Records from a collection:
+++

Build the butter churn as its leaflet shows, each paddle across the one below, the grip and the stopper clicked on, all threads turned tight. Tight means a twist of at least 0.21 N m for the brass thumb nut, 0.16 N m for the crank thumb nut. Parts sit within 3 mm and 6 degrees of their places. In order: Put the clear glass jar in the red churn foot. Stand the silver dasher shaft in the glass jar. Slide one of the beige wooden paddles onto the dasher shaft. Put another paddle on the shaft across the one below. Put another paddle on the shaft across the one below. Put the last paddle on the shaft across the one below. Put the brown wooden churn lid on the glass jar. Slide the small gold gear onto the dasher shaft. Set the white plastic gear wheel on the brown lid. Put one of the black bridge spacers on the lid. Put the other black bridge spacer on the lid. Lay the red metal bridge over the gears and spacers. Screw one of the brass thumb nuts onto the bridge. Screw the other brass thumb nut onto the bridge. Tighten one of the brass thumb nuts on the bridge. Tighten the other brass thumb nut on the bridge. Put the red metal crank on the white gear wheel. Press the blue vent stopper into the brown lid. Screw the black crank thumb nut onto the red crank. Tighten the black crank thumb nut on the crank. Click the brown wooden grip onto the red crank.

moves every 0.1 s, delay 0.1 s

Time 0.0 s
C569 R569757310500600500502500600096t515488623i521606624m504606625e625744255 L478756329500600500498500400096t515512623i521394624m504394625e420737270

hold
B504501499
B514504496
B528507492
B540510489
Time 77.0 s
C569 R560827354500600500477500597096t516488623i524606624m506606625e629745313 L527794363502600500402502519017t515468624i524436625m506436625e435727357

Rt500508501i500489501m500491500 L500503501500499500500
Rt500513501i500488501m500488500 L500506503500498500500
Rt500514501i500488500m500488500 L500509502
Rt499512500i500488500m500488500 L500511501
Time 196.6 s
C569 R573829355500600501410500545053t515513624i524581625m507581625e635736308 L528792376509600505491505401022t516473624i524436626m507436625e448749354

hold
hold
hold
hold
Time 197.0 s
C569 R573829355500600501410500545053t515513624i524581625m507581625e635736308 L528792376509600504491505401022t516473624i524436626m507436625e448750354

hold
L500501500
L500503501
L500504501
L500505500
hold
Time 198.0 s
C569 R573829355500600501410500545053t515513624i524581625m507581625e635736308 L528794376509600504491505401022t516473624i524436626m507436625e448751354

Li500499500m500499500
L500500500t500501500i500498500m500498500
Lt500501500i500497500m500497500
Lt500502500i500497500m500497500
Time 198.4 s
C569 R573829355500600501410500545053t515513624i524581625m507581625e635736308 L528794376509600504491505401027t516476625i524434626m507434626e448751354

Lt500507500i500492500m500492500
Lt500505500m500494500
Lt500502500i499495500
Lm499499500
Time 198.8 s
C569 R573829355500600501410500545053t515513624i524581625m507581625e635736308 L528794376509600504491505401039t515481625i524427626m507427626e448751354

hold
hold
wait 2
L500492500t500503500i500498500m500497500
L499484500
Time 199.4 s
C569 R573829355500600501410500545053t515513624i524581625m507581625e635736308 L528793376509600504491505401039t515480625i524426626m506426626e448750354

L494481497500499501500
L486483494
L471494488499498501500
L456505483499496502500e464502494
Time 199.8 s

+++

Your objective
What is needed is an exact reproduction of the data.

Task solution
Build the butter churn as its leaflet shows, each paddle across the one below, the grip and the stopper clicked on, all threads turned tight. Tight means a twist of at least 0.21 N m for the brass thumb nut, 0.16 N m for the crank thumb nut. Parts sit within 3 mm and 6 degrees of their places. In order: Put the clear glass jar in the red churn foot. Stand the silver dasher shaft in the glass jar. Slide one of the beige wooden paddles onto the dasher shaft. Put another paddle on the shaft across the one below. Put another paddle on the shaft across the one below. Put the last paddle on the shaft across the one below. Put the brown wooden churn lid on the glass jar. Slide the small gold gear onto the dasher shaft. Set the white plastic gear wheel on the brown lid. Put one of the black bridge spacers on the lid. Put the other black bridge spacer on the lid. Lay the red metal bridge over the gears and spacers. Screw one of the brass thumb nuts onto the bridge. Screw the other brass thumb nut onto the bridge. Tighten one of the brass thumb nuts on the bridge. Tighten the other brass thumb nut on the bridge. Put the red metal crank on the white gear wheel. Press the blue vent stopper into the brown lid. Screw the black crank thumb nut onto the red crank. Tighten the black crank thumb nut on the crank. Click the brown wooden grip onto the red crank.

moves every 0.1 s, delay 0.1 s

Time 0.0 s
C569 R569757310500600500502500600096t515488623i521606624m504606625e625744255 L478756329500600500498500400096t515512623i521394624m504394625e420737270

hold
B504501499
B514504496
B528507492
B540510489
Time 77.0 s
C569 R560827354500600500477500597096t516488623i524606624m506606625e629745313 L527794363502600500402502519017t515468624i524436625m506436625e435727357

Rt500508501i500489501m500491500 L500503501500499500500
Rt500513501i500488501m500488500 L500506503500498500500
Rt500514501i500488500m500488500 L500509502
Rt499512500i500488500m500488500 L500511501
Time 196.6 s
C569 R573829355500600501410500545053t515513624i524581625m507581625e635736308 L528792376509600505491505401022t516473624i524436626m507436625e448749354

hold
hold
hold
hold
Time 197.0 s
C569 R573829355500600501410500545053t515513624i524581625m507581625e635736308 L528792376509600504491505401022t516473624i524436626m507436625e448750354

hold
L500501500
L500503501
L500504501
L500505500
hold
Time 198.0 s
C569 R573829355500600501410500545053t515513624i524581625m507581625e635736308 L528794376509600504491505401022t516473624i524436626m507436625e448751354

Li500499500m500499500
L500500500t500501500i500498500m500498500
Lt500501500i500497500m500497500
Lt500502500i500497500m500497500
Time 198.4 s
C569 R573829355500600501410500545053t515513624i524581625m507581625e635736308 L528794376509600504491505401027t516476625i524434626m507434626e448751354

Lt500507500i500492500m500492500
Lt500505500m500494500
Lt500502500i499495500
Lm499499500
Time 198.8 s
C569 R573829355500600501410500545053t515513624i524581625m507581625e635736308 L528794376509600504491505401039t515481625i524427626m507427626e448751354

hold
hold
wait 2
L500492500t500503500i500498500m500497500
L499484500
Time 199.4 s
C569 R573829355500600501410500545053t515513624i524581625m507581625e635736308 L528793376509600504491505401039t515480625i524426626m506426626e448750354

L494481497500499501500
L486483494
L471494488499498501500
L456505483499496502500e464502494
Time 199.8 s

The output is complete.